Her Tibbetts Brook project began with a series of walks along the currently hidden Bronx waterway, led by scientists, artists, historians, and community leaders. It’s grown to combine urban planning, ecological restoration, a locally-sourced audio tour, and more. I participated in the community tapestry project, in a very small way, and it was beautiful. We were each sent a square of burlap and other supplies, along with a map showing which part of the brook we were working on. On Zoom calls and in private, we embroidered native plants and street scapes, then sent in our squares to be combined into the final piece. To be thinking of regeneration while making art in community with others during the pandemic was a gift—I’ll forever be grateful.
Miss’s body of work is large and complex, and defies traditional art history and authorship models. If I met you in person I would not shut up about her!!!! Luckily MoMA just put up this video of her talking about her practice, which is a good introduction.
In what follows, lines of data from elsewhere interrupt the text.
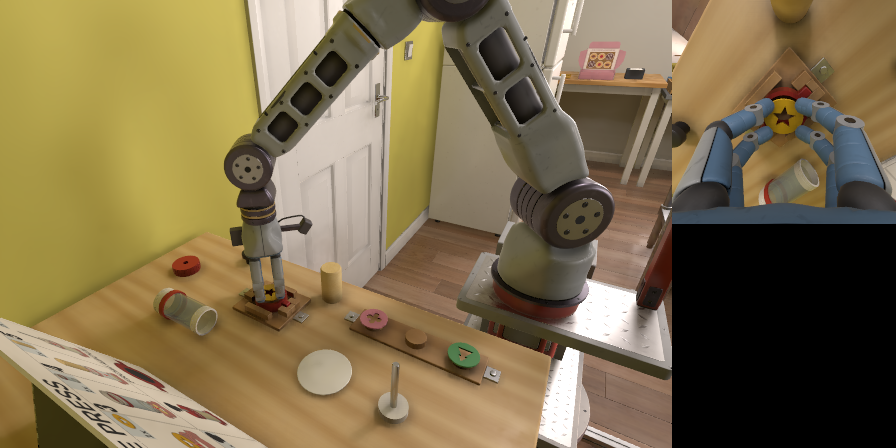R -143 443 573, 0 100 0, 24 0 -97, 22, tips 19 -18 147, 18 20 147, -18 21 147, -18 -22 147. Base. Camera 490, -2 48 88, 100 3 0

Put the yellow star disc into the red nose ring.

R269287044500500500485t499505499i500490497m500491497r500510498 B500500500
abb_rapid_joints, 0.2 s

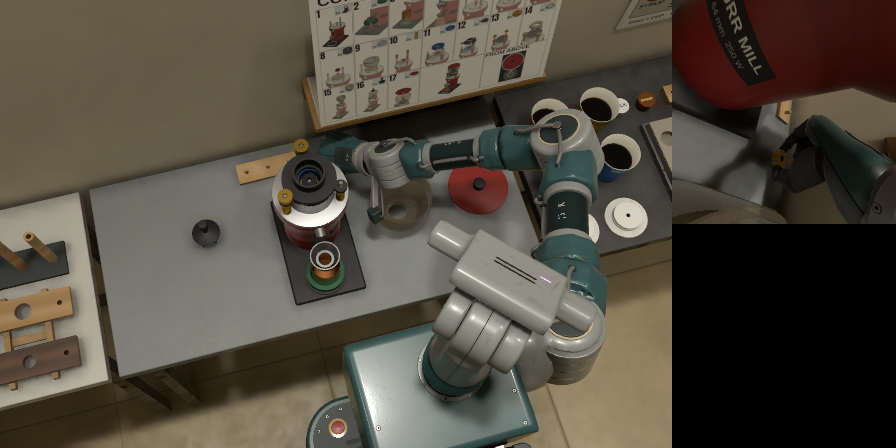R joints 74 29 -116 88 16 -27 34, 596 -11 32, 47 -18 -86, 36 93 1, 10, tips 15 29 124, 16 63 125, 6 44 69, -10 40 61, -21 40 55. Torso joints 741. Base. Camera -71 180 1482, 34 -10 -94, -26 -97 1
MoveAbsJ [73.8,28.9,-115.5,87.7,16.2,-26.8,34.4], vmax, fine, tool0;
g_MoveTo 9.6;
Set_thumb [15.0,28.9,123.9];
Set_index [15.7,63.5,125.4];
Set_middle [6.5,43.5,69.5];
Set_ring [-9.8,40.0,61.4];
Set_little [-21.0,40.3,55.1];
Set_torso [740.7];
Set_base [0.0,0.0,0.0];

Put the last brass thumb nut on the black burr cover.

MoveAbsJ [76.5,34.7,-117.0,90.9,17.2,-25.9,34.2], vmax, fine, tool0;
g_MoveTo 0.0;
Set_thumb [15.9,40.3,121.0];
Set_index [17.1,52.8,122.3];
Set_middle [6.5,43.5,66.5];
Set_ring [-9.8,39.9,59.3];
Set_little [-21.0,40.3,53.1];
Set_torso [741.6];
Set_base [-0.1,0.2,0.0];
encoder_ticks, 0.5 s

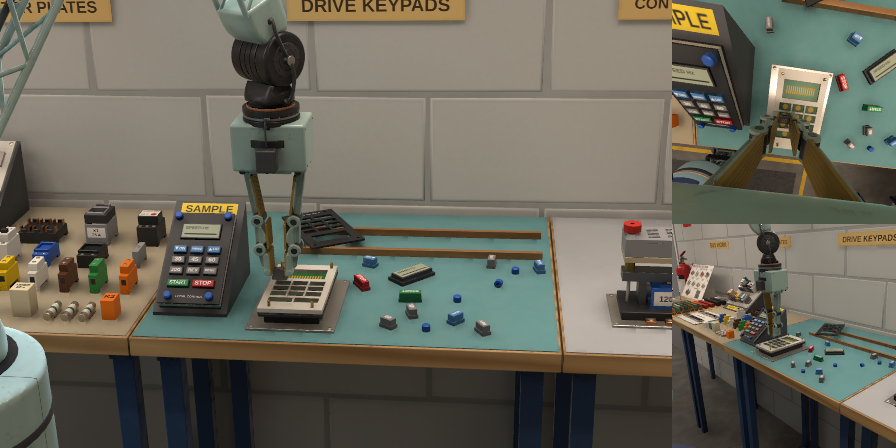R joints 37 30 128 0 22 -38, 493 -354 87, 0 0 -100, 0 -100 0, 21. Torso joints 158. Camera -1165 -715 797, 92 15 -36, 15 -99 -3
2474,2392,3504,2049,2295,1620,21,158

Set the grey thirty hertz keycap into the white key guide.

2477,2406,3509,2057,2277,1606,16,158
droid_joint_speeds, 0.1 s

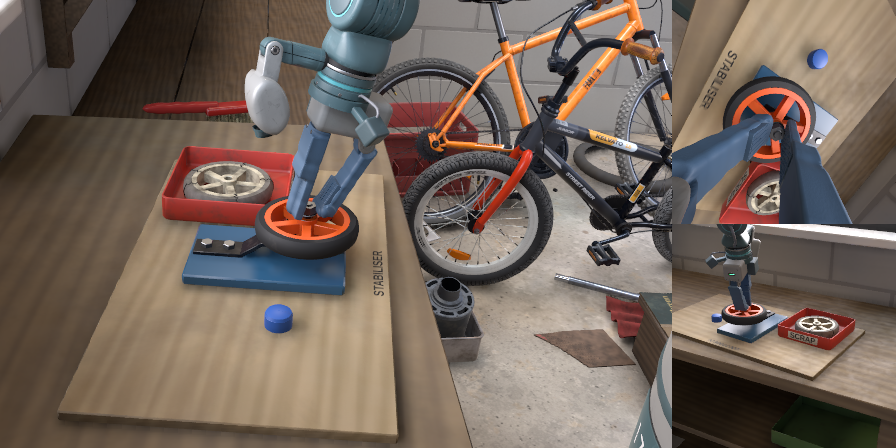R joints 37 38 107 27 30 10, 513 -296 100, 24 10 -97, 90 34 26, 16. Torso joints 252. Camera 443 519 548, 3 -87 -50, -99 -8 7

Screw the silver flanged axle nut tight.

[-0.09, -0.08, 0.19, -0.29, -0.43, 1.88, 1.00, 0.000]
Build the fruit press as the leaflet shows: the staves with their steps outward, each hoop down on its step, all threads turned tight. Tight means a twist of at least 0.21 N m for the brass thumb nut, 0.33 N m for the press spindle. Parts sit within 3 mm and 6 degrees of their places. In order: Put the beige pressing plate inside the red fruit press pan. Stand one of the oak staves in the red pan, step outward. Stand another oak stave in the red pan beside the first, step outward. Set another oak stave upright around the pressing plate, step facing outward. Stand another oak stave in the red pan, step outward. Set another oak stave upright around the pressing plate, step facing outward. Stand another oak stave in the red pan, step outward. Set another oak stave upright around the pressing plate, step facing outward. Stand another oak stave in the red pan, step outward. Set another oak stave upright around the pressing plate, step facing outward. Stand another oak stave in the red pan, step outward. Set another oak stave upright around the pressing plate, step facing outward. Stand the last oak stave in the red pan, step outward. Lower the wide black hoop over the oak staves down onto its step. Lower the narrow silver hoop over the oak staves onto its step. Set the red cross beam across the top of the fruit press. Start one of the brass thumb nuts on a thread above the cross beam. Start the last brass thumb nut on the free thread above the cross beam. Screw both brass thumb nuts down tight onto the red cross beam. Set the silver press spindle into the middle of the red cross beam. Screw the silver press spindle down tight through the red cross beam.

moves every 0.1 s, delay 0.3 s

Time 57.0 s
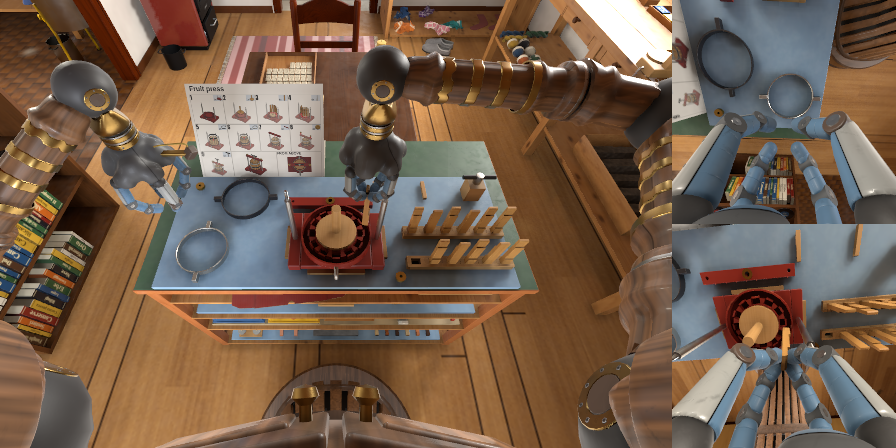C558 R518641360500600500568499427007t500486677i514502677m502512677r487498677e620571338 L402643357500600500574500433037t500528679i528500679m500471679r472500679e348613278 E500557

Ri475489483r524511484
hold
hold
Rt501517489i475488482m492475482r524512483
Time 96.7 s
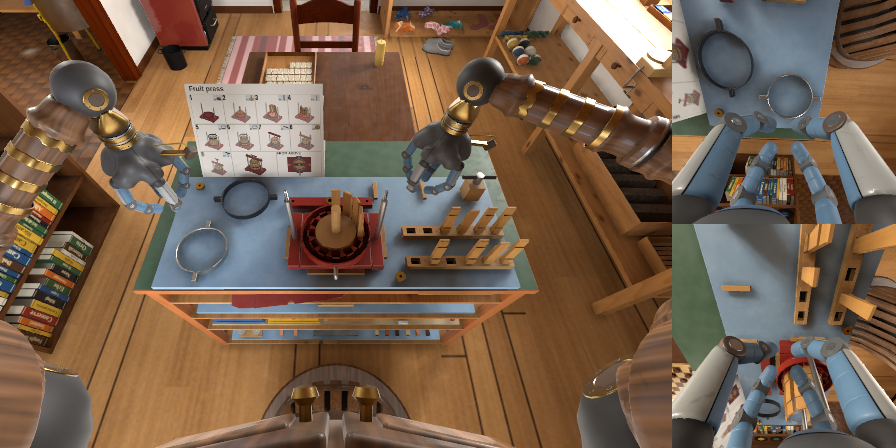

To learn more about Mary Miss, you can visit her website, and her City as Living Laboratory, which organizes and funds artist-led sustainability projects. Like her, they lack pretension and offer lots of ways to participate, whether just by viewing, or going on a walk, or imagining how place functions in your life.
Deep Links
Magazines aren’t all the way out. Great editors like Kaitlyn Greenidge still commission great pieces like “Heat Is Not a Metaphor,” by Alexis Pauline Gumbel, author of Undrowned: Black Feminist Lessons From Marine Mammals. Don’t miss it.
I enjoyed this David Lynch PSA on littering.
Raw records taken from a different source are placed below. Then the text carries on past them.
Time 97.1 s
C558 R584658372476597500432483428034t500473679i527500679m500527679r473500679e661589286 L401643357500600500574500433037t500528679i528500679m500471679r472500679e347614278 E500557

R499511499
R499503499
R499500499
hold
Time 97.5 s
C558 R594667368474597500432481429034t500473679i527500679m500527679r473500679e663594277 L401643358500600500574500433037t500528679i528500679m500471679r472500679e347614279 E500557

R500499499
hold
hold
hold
Christy DeGallerie, who wrote this wrenching, loving piece in the NYT about the weight of a mother’s dreams, also has a substack called Really Bad Taste, check it out.
Tyler Mitchell, who was the first Black photographer to shoot a Vogue cover when he photographed Beyoncé in September 2018, did an episode of the David Zwirner podcast with Antwaun Sargent that’s worth listening to. He talks about how the cover came about, how he’s negotiating his career, and both he and Sargent list a dizzying number of incredible photographers I’d mostly never heard of and subsequently had a delightful time discovering.
See everyone Friday!
I'm glad I found your page. I'm pondering a piece on these women myself, since I am right in their age range and their rise influenced me during that same time period. I'd have loved more on the reality of aging (menopause, love/sex, and the dignity/indignity we all will face with our faces).
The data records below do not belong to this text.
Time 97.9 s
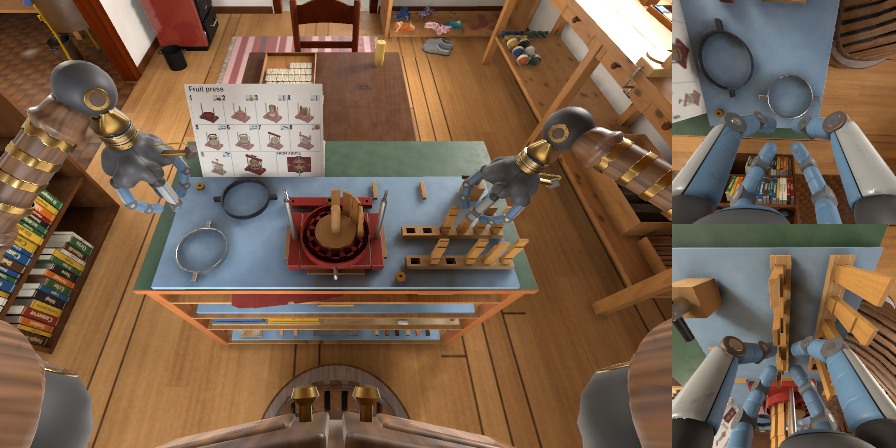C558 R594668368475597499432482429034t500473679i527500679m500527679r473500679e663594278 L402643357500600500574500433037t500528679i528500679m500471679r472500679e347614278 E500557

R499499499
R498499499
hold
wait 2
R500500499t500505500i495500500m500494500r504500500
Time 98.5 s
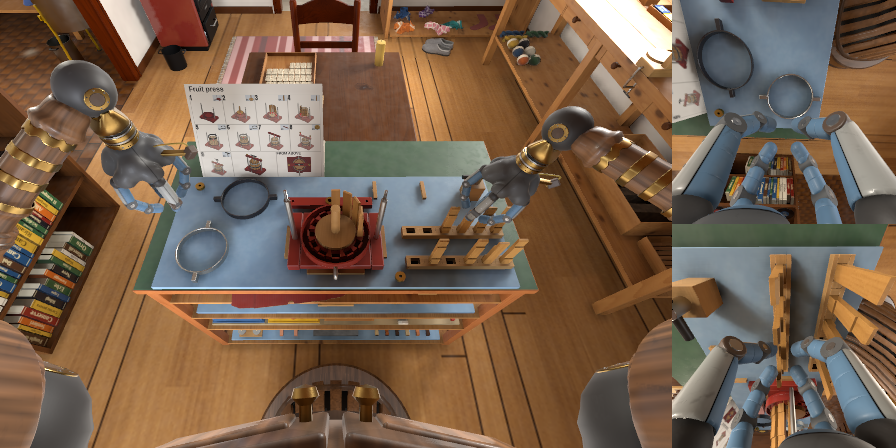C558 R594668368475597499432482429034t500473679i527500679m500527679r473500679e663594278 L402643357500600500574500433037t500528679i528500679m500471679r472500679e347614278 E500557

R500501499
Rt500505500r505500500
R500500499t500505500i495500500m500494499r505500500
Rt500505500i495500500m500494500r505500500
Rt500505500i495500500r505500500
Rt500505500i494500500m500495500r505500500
Thanks for all of this - really loved your take on the Vogue covers. I grew up in the 80s and remember the reign of the super models very well. I have always looked forward to the September issue because the cover is usually something great (gorgeous photo, great or surprising model/celebrity, etc.). I was SO disappointed with this year's and you nailed all the reasons why. Who on earth thought this was the best they could do? What in the world were all of them thinking???? And yes, was it so impossible to believe they could have done some thoughtful interviews with these women about aging?
Just such a missed opportunity all the around. (I couldn't help but think the ghost of Isabella Blow was screaming "WHAT IS WRONG WITH YOU PEOPLE???" Grace Coddington probably had to pour herself a drink when she saw it.)